Data Augmentation Techniques in Deep Learning with Keras

Data augmentation is a widely used technique in deep learning to increase the size of the training set. By generating additional training samples, it helps in improving the accuracy of the model. Keras, a popular deep learning framework, provides several techniques for data augmentation. In this article, we will explore some of the most commonly used data augmentation techniques in Keras.

Image Data Augmentation

In image recognition tasks, data augmentation can be done by applying various transformations to the input images. Keras provides a wide range of inbuilt functions to perform these transformations.

Rotation

Rotation involves rotating the input image by a certain angle. It can be done using the rotation_range parameter in the ImageDataGenerator function.

ImageDataGenerator(rotation_range=30)

Width and Height Shifts

Width and height shifts can be done by shifting the input image horizontally or vertically by a certain amount. It can be done using the width_shift_range and height_shift_range parameters.

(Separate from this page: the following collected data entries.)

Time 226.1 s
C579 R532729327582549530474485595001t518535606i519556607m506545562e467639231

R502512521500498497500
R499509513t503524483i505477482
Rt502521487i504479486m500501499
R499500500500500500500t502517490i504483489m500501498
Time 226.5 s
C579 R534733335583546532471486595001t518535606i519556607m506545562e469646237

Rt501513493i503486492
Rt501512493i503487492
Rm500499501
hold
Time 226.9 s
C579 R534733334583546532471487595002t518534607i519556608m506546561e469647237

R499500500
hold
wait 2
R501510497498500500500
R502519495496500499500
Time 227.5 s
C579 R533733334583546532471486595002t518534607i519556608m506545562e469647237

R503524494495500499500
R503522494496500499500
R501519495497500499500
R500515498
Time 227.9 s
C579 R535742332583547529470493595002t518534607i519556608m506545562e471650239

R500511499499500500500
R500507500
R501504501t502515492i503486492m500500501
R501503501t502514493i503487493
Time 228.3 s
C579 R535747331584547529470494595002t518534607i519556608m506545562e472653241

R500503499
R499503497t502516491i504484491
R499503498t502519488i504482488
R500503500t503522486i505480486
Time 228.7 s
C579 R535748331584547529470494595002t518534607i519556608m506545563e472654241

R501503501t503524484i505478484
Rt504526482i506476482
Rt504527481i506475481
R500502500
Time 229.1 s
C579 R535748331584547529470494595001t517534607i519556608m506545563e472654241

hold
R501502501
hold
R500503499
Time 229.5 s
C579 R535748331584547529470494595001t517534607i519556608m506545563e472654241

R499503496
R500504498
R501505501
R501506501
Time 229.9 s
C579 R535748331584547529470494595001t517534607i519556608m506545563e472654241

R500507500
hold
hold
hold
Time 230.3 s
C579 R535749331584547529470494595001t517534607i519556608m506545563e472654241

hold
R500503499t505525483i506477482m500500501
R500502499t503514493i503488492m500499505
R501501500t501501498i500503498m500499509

ImageDataGenerator(width_shift_range=0.2, height_shift_range=0.2)

Zoom

Zooming involves zooming in or out of the input image. It can be done using the zoom_range parameter.

ImageDataGenerator(zoom_range=0.2)

Flipping

Flipping involves flipping the input image either horizontally or vertically. It can be done using the horizontal_flip and vertical_flip parameters.

ImageDataGenerator(horizontal_flip=True, vertical_flip=True)

Text Data Augmentation

In text classification tasks, data augmentation can be done by generating text samples through various techniques. Keras provides a few techniques for text data augmentation.

Synonym Replacement

Synonym replacement involves replacing some words in the input text with their synonyms. It can be done using the TfidfVectorizer function from the sklearn library.

from sklearn.feature_extraction.text import TfidfVectorizer
import nltk
from nltk.corpus import wordnet

def get_synonyms(word):
    synonyms = []
    for syn in wordnet.synsets(word):
        for lemma in syn.lemmas():
            synonyms.append(lemma.name())
    return synonyms

def synonym_replacement(text):
    tfidf_vect = TfidfVectorizer(tokenizer=nltk.word_tokenize)
    tfidf_vect.fit_transform([text])
    feature_names = tfidf_vect.get_feature_names()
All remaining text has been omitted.